Why rules fascinate as much as they frighten

In August 2017, the Nepalese parliament approved a law sanctioning the chaupadi, a Hindu tradition of banning women from their homes during their period. If, on the contrary, other beliefs have attributed to menstrual blood a sacred or miraculous character, all over the world religious traditions continue to associate it with a form of defilement or danger. Taboos, bans, menstrual exile: how did we get there?
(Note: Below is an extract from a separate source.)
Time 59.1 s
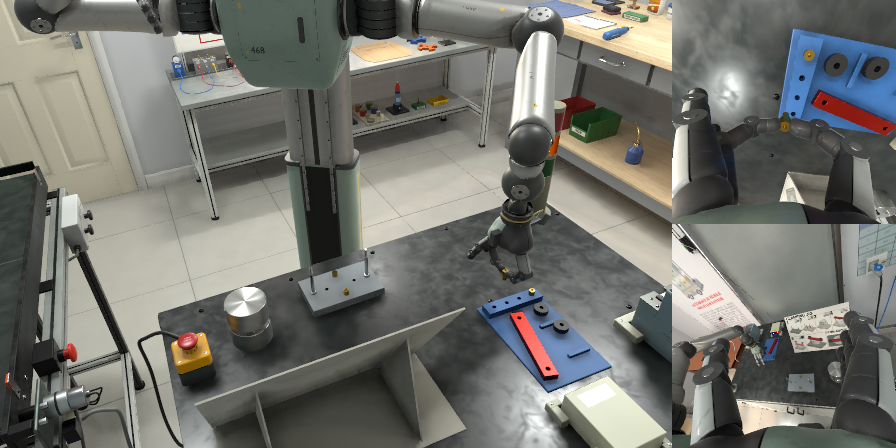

Since Antiquity, the power of reproduction symbolized by menstrual blood has fascinated people. To be convinced of this, it suffices to take an interest in the cult of Artemis, demonstrates the journalist Elise Thiébaut in her book This is my blood (La Découverte, 2017), devoted to the history of rules. The goddess of the hunt is also the goddess of childbirth and fertility.

In the sanctuary of Artemis of Brauron, near Athens, archaeologists have discovered traces of curious offerings: rakoi (rakos, singular), tissues intended to collect blood from lochia (postpartum bleeding) or even the first period. Paradox: still in ancient Greece, the priestesses who worshiped divinities had to be impubescent or menopausal.
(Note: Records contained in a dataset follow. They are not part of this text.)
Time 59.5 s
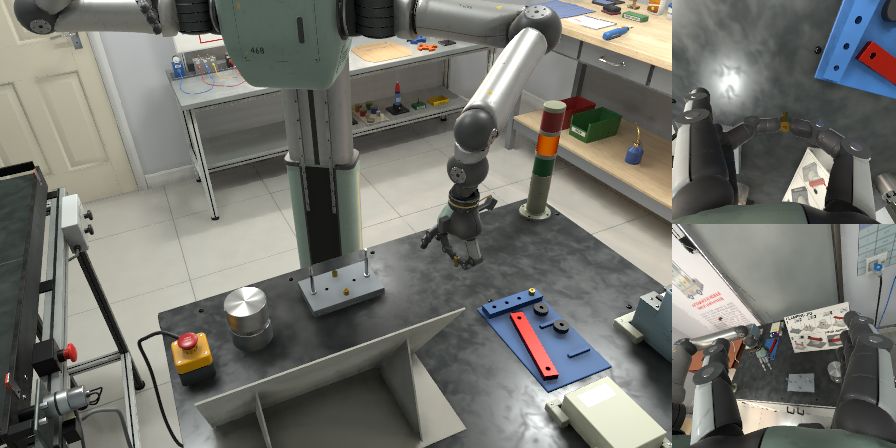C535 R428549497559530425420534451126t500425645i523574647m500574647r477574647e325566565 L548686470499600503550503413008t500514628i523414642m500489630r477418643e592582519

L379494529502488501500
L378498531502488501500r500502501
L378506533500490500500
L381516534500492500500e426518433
Already the divergence is clear: although it is the principle of life in the womb of women, blood remains associated with violence and death … As for menstrual blood, it itself remains ambiguous: a sign of the possibility of ‘a life, yet it means that this life has not (yet) presented itself. Should we then or not let it approach the sacred?

The myth of impurity

In the matriarchal society of the Huron Indians, in Canada – “discovered” by Europeans in the 17th centurye century – there was no such ambivalence: menstruation, associated with natural purification, was considered sacred. Thus, in the vast majority of civilizations, the menstrual flow attracts as much as it frightens.
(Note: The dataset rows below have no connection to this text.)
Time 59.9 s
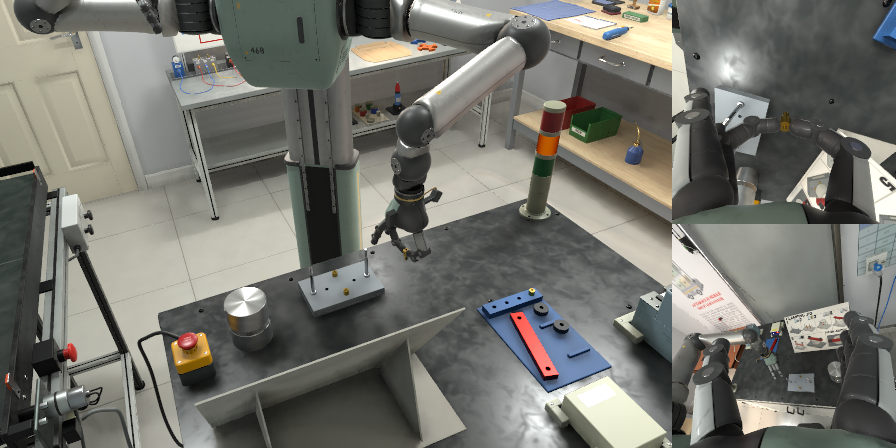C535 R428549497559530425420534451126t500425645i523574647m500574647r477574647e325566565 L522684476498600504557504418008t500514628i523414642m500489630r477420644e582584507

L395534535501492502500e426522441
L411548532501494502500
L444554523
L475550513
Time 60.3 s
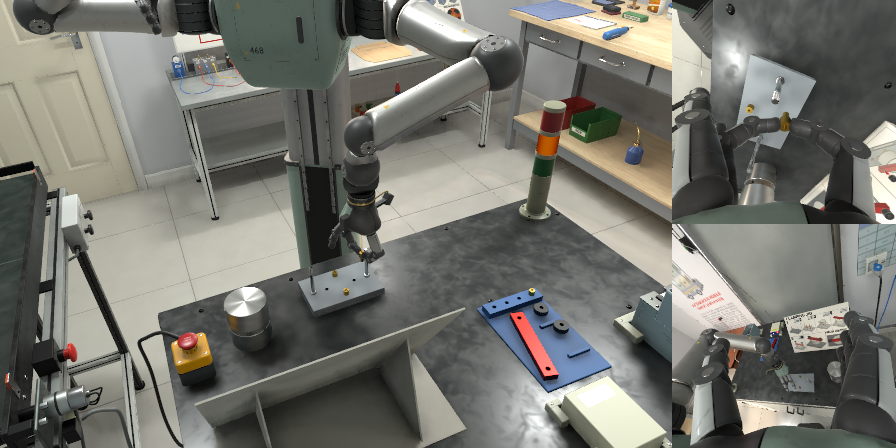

In African societies, rules are used as ingredients to simmer miraculous… or evil essences. “In Dakar, Senegal, women running the street canteens that attract the most customers are suspected of putting menstrual blood in their food”, says Gaëlle Lacaze, anthropologist of the body and ethnologist. In Mongolia, being in contact with the rules is a “Quasi-omen of death, […] extremely defiling: this is the reason why the sacred mountains are forbidden to women ”.